Some horses, however, follow their instinct and flee, resulting in them crashing through or jumping over their stable doors. Fleeing understandably and easily causes serious injuries from damage caused by the door or by fleeing towards other hazards.

Horse and fireworks
Turn them out into the field when there’s fireworks?
Or The Field?

Compared to when stabled, horses kept in a field can flee much more easily though this depends on the size of the field. As they have got more space they’re also less likely to get injured when trying to flee.

If outdoors, there is a larger area which they can look over rather than being enclosed and only seeing a small space.  Allowing them to see into the distance gives them the opportunity to investigate what is occurring and find places to flee to.

Finally, when in the field, a horse is likely to be with some companions who will help reassure each other through strength in numbers.

I have, however, heard of horses stampeding through fences due to fireworks and causing injuries or even fatalities. That risk is still present if stabled though as horses are more than strong enough to break out of their stable by sheer force, especially when panicking.

Saying that though, horses like a routine.  Their stress levels will be greater if you break their routine.  Therefore, it is often better to treat them as you normally would rather than suddenly go against their routine.

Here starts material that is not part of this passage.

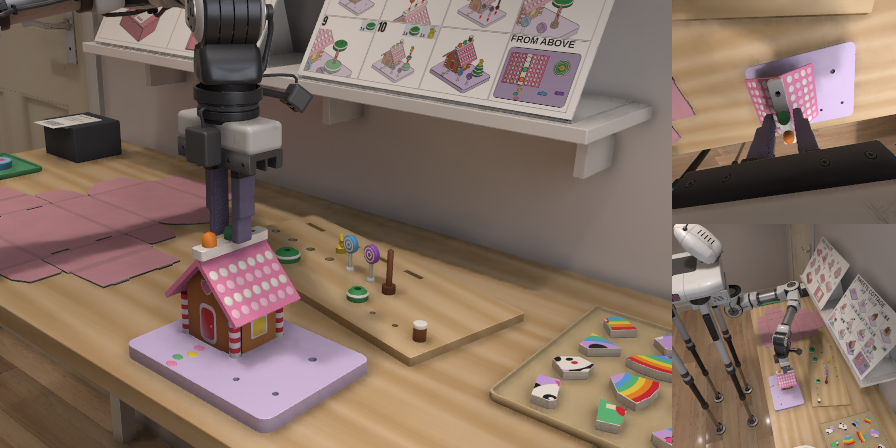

Stereo to distract from fireworks
Put on some music to help distract from the fireworks
How best to Help

Whether they are stabled or in a field you can do things to make them as calm and safe as possible;

  • Around bonfire night/ New Years Eve keep your eye out for local firework displays. Also, talk to your neighbours to see if they are letting any fireworks off.  This will help you prepare more as you will know how close they will be and the times they will be set off.
  • Allowing them to at least see a companion can help calm them down a bit
  • Putting on some music; that can both muffle the noise of fireworks and distract the horse from the fireworks.
  • Make sure there is no debris/ hazards in the stable or field that they could injure themselves on.
  • Try and ensure the field or stable is as secure as possible.
  • Ensure your horse is not left alone; someone needs to be there in case something goes wrong.  However, if a horse panics do NOT go in a stable with it.  If you do you will cause it more stress and may get injured.
  • Make sure you have your vet’s number in case they have an injury or are becoming extremely distressed.
  • If your horse has previously been distressed by fireworks talk to your vet about using sedatives to keep them calm.  Sedatives are not suitable for all horses.  Also, if your horse is sedated you must stay with them until it wears off to monitor them for problems with breathing, falling over and colic.
Further Advice

The British Horse Society also gives out information on how to help your horse around fireworks.

I hope this blog helps horse owners, riders and general members of the public to understand the issues facing horses and to try to help to reduce the horse’s fear levels.